Inside, there are see-through plastic pockets, the sort I used to use for my college work. Each one has a typed letter inside it, along with the envelope it came in. I look at the first one, read the first few lines: They should never have let u out u murdering bastard. U will rt in hell …
Another: It dont matter wht some stupid documentary says we all know that ur a murdering cnt …
The next: It’s all lies u child killing bstrd …
‘I used to get hate mail every now and then, when I first got out,’ Connor says. ‘I’d just throw them straight in the bin, before Nan saw them. But these are new.’
‘Oh, Con. I’m so sorry.’
‘Why are you sorry?’ he says. ‘You didn’t write them.’
‘Of course not. But they’re all so … horrible.’
I’ve received my fair share of abuse online, and a couple of nasty letters sent to my agent for my attention, but this is something else. Hate drips off the pages. They look like they were written in a fit of rage.
‘It’s Dalton, I’m sure of it,’ says Connor. ‘I’ve seen him a few times, parked up across the street. I recognise his car. Big Land Rover, it is. He just sits there, watching, hating. He blames me for everything; all the bad stuff that’s happened to him, and now he’s going to blame me for what’s happened to his nephew. And I know he’s not police anymore, but you know what they’re like. They stick together, look after their own. If he does do something, they’ll still protect him, they’ll cover for him.’
I look down at the first letter again. U will rt in hell …
The language used is not dissimilar to the kind of abuse I used to get over social media.
‘I’m not sure this is his style,’ I say. ‘Almost looks like it’s been written by a kid.
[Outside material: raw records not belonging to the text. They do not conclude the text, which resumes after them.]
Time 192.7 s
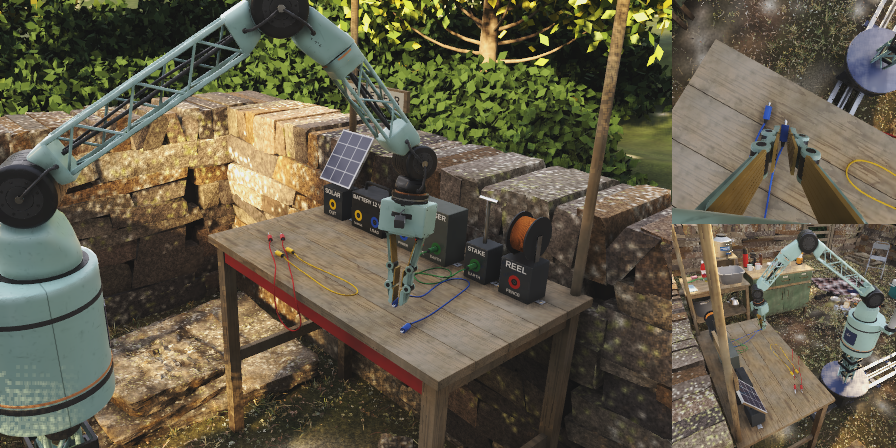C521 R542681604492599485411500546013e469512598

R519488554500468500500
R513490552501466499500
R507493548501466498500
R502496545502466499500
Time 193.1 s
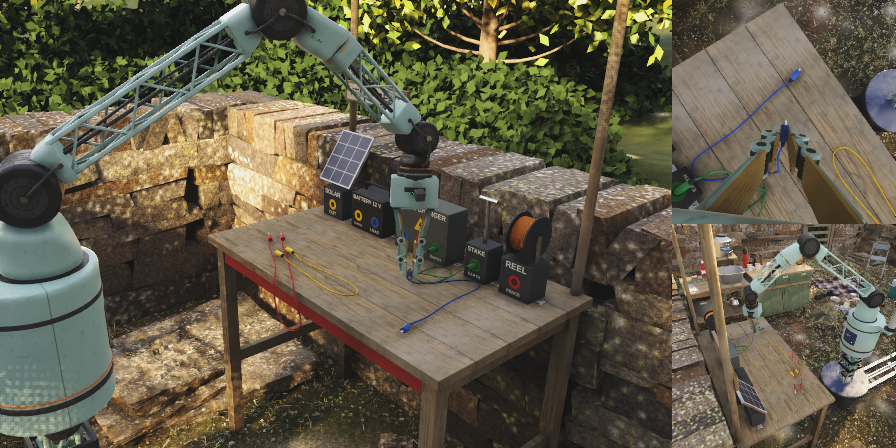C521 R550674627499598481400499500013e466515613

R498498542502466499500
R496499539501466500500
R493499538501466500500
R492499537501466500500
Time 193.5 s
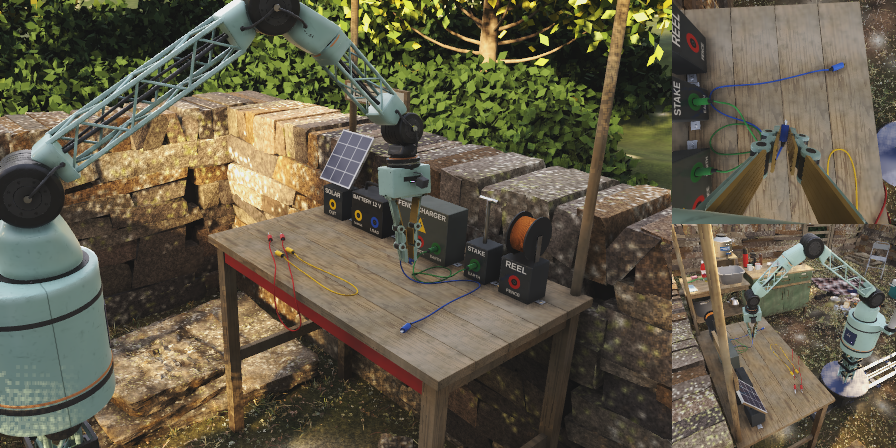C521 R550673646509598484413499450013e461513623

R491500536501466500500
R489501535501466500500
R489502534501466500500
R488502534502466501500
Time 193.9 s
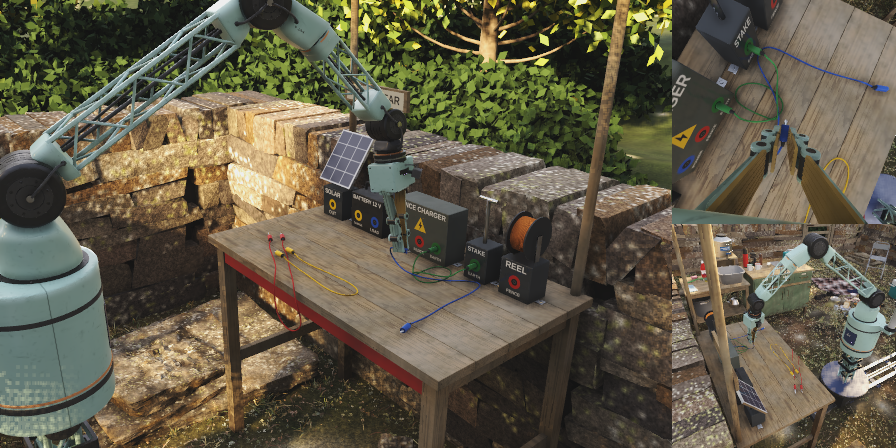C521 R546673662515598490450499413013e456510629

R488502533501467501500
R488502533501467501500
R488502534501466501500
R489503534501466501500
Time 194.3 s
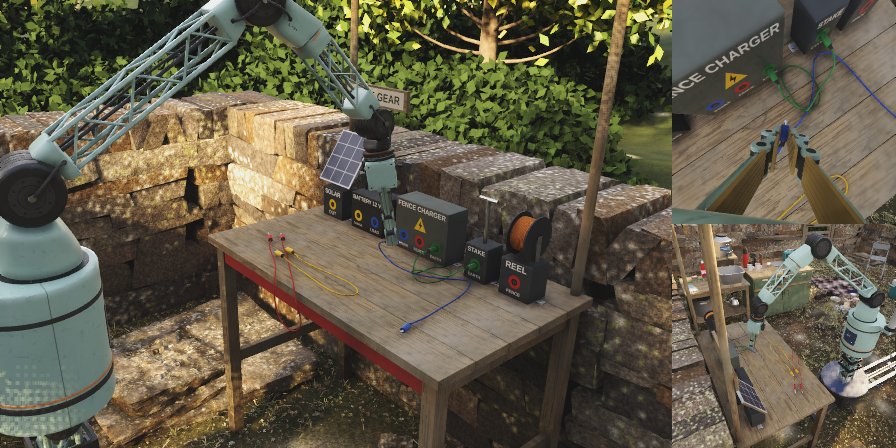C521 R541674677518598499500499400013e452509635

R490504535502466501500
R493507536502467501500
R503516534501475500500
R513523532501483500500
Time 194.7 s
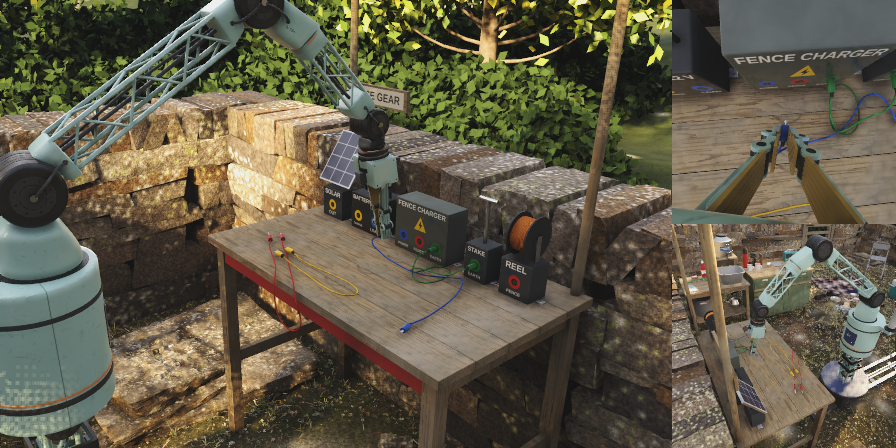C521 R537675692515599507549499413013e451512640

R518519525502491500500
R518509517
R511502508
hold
Plus, Dalton’s not exactly shy about telling people how he feels about you, so why would he bother sending you anonymous hate mail?’
‘Because he hates me, more than anything, that’s why,’ says Connor, through gritted teeth, as if I’m missing the point.
‘Con, even if it is him, so what? They’re just letters. Ignore them, and he’ll go away.’
‘I don’t think so,’ Connor says. ‘I think he’s planning something. Something bad.’
He turns to the cupboard under the kitchen sink, opens it and retrieves a plastic bag. After carrying it to the table, he sets it down and takes a small cardboard box from inside it.
‘Someone left this on the doorstep the other day. I was going to throw it out, but I don’t want those nutters outside going through my bins and finding it, thinking it was me that did it. I reckon I’ll bury it in the garden.’
‘Bury what, Con?’ I ask, and he reaches down and opens the box.